Drop missing values, or fill them in with an automated workflow.

 

# modules we'll use
import pandas as pd
import numpy as np

# read in all our data
nfl_data = pd.read_csv("../input/nflplaybyplay2009to2016/NFL Play by Play 2009-2017 (v4).csv")

# set seed for reproducibility
np.random.seed(0) 

# get the number of missing data points per column
missing_values_count = nfl_data.isnull().sum()

# look at the # of missing points in the first ten columns
missing_values_count[0:10]

# how many total missing values do we have?
total_cells = np.product(nfl_data.shape)
total_missing = missing_values_count.sum()

# percent of data that is missing
percent_missing = (total_missing/total_cells) * 100
print(percent_missing)

# "Is this value missing because it wasn't recorded or because it doesn't exist?"

# remove all the rows that contain a missing value
nfl_data.dropna()

# remove all columns with at least one missing value
columns_with_na_dropped = nfl_data.dropna(axis=1)
columns_with_na_dropped.head()

# just how much data did we lose?
print("Columns in original dataset: %d \n" % nfl_data.shape[1])
print("Columns with na's dropped: %d" % columns_with_na_dropped.shape[1])

# get a small subset of the NFL dataset
subset_nfl_data = nfl_data.loc[:, 'EPA':'Season'].head()
subset_nfl_data

# replace all NA's with 0
subset_nfl_data.fillna(0)

# replace all NA's the value that comes directly after it in the same column, 

# then replace all the remaining na's with 0
subset_nfl_data.fillna(method='bfill', axis=0).fillna(0)

 

2. Scaling and Normalization

Transform numeric variables to have helpful properties.

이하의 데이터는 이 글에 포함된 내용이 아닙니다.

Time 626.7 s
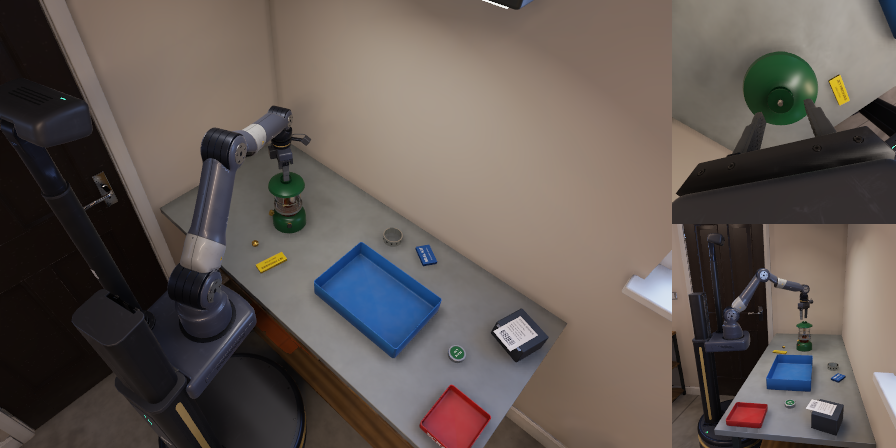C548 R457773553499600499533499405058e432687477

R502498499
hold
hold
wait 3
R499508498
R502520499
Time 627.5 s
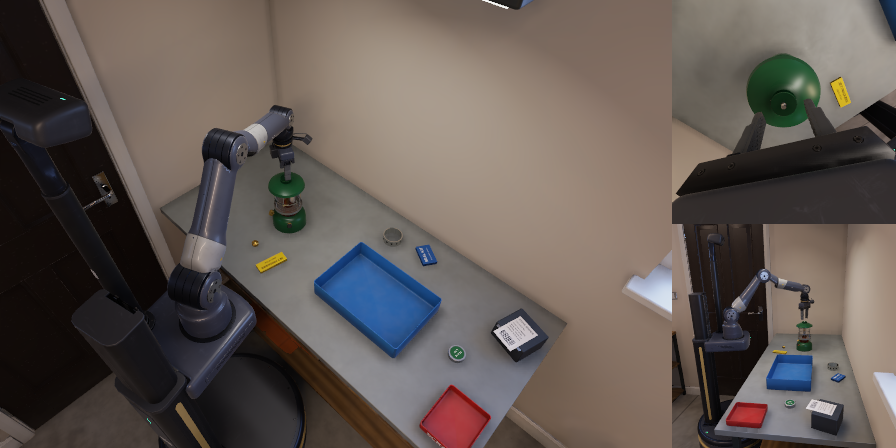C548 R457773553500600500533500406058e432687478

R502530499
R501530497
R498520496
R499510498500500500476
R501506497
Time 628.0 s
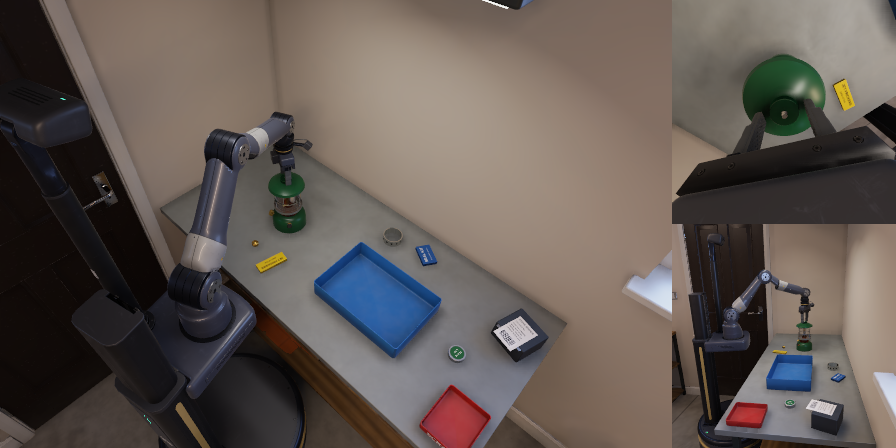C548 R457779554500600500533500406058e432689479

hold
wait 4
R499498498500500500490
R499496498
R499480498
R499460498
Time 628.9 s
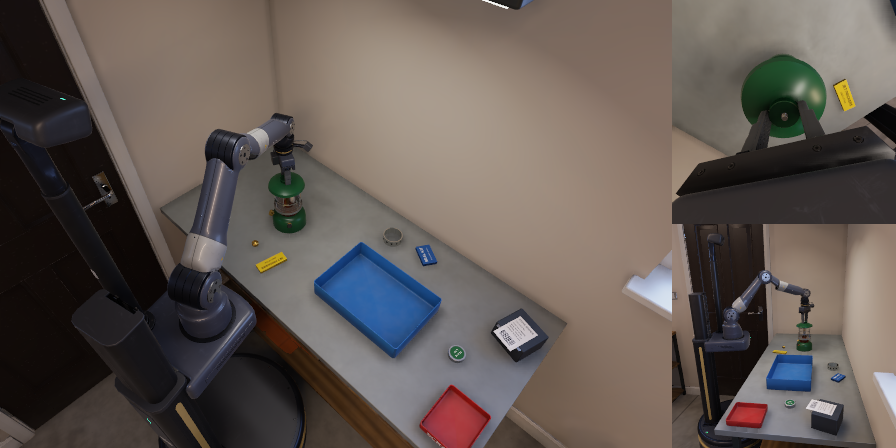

  • in scaling, you're changing the range of your data, while
  • in normalization, you're changing the shape of the distribution of your data

스케일링 & 정규화

# modules we'll use
import pandas as pd
import numpy as np

# for Box-Cox Transformation
from scipy import stats

# for min_max scaling
from mlxtend.preprocessing import minmax_scaling

# plotting modules
import seaborn as sns
import matplotlib.pyplot as plt

# set seed for reproducibility
np.random.seed(0)

# generate 1000 data points randomly drawn from an exponential distribution
original_data = np.random.exponential(size=1000)

# mix-max scale the data between 0 and 1
scaled_data = minmax_scaling(original_data, columns=[0])

# plot both together to compare
fig, ax = plt.subplots(1,2)
sns.distplot(original_data, ax=ax[0])
ax[0].set_title("Original Data")
sns.distplot(scaled_data, ax=ax[1])
ax[1].set_title("Scaled data")

# normalize the exponential data with boxcox
normalized_data = stats.boxcox(original_data)

# plot both together to compare
fig, ax=plt.subplots(1,2)
sns.distplot(original_data, ax=ax[0])
ax[0].set_title("Original Data")
sns.distplot(normalized_data[0], ax=ax[1])
ax[1].set_title("Normalized data")


 

3. Parsing Dates

Help Python recognize dates as composed of day, month, and year.

날짜 파싱하기

# modules we'll use
import pandas as pd
import numpy as np
import seaborn as sns
import datetime

# read in our data
landslides = pd.read_csv("../input/landslide-events/catalog.csv")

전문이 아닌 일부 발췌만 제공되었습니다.